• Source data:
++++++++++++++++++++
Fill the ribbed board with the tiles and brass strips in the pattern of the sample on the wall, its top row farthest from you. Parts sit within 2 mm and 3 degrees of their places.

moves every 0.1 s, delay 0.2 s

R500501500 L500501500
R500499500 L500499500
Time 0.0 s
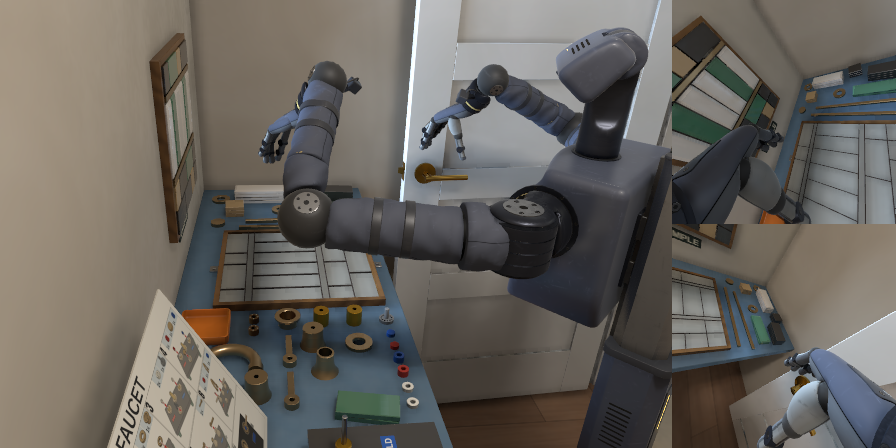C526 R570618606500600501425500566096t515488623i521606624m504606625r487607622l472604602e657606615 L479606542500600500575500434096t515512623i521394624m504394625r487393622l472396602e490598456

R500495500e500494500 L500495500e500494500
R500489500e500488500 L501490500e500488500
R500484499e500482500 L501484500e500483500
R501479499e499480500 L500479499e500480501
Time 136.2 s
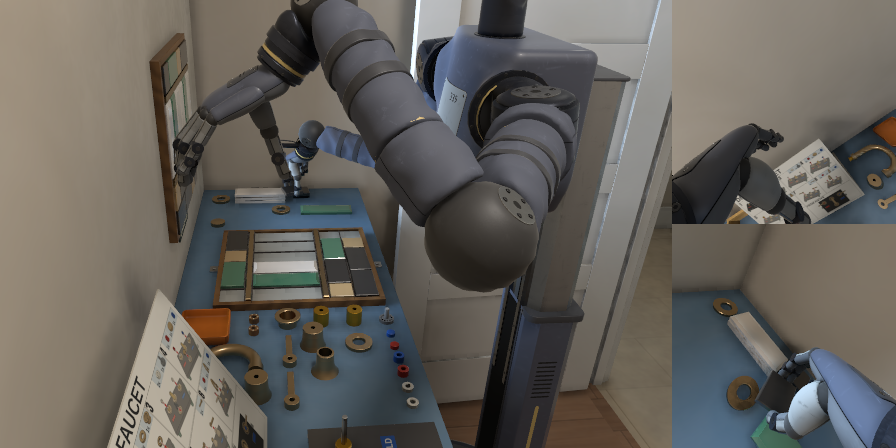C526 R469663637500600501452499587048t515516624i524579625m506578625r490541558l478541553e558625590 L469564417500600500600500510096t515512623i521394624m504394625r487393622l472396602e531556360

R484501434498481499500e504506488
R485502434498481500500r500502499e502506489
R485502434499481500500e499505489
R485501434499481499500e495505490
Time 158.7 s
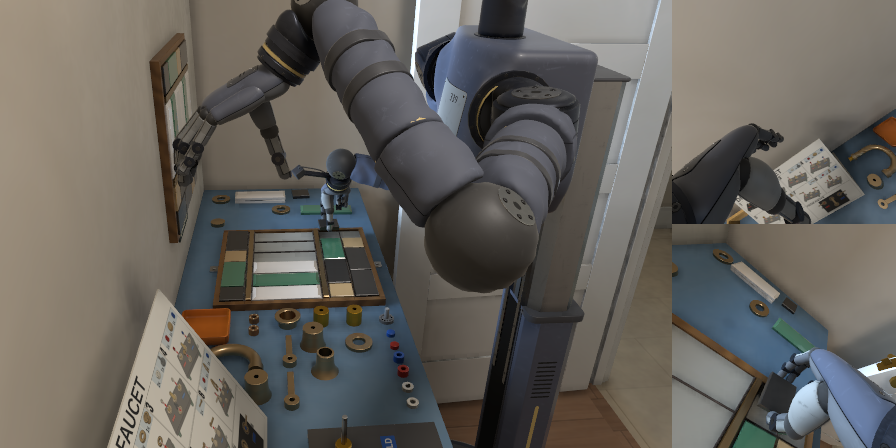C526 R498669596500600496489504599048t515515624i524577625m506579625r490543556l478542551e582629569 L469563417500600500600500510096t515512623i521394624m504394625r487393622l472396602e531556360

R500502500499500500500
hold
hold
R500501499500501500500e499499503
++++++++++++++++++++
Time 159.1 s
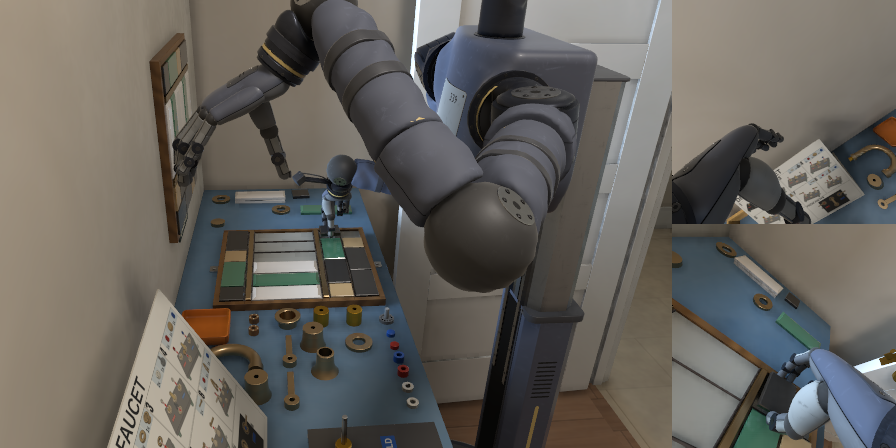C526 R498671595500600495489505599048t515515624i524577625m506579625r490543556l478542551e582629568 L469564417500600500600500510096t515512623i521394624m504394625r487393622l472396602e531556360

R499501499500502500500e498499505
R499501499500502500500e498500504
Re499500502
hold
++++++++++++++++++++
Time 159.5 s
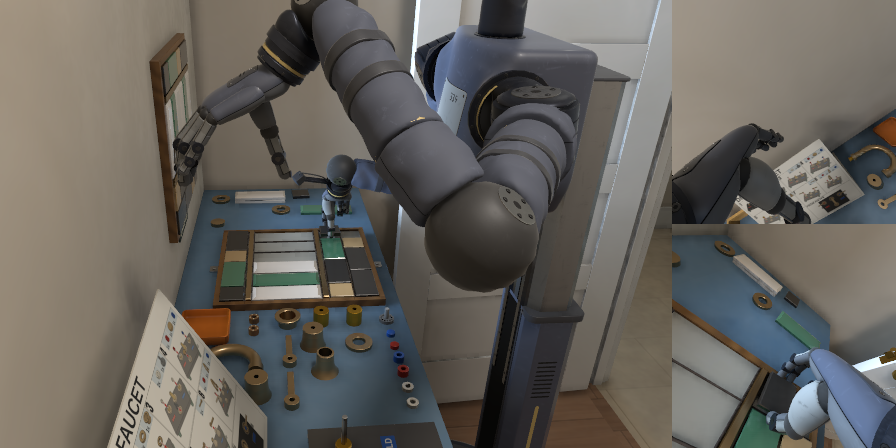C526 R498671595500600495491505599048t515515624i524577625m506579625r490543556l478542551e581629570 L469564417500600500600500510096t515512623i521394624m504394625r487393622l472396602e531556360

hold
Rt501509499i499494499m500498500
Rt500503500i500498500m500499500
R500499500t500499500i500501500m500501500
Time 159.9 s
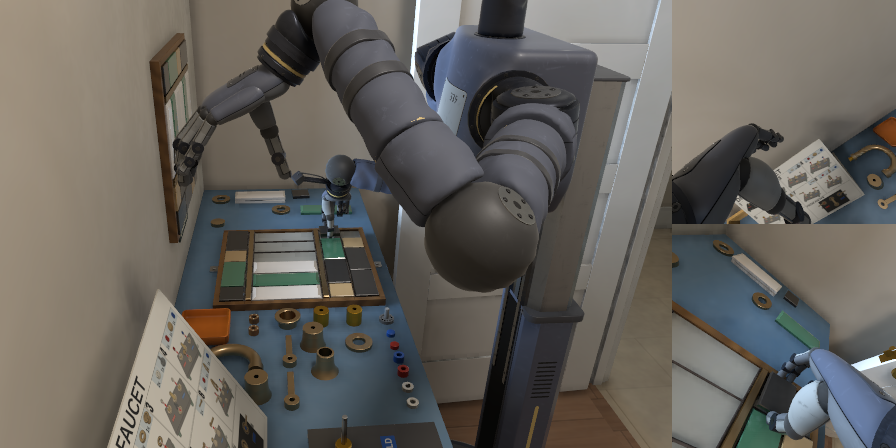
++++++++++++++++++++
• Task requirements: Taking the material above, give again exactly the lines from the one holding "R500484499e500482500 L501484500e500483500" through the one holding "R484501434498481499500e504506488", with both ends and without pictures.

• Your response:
R500484499e500482500 L501484500e500483500
R501479499e499480500 L500479499e500480501
Time 136.2 s
C526 R469663637500600501452499587048t515516624i524579625m506578625r490541558l478541553e558625590 L469564417500600500600500510096t515512623i521394624m504394625r487393622l472396602e531556360

R484501434498481499500e504506488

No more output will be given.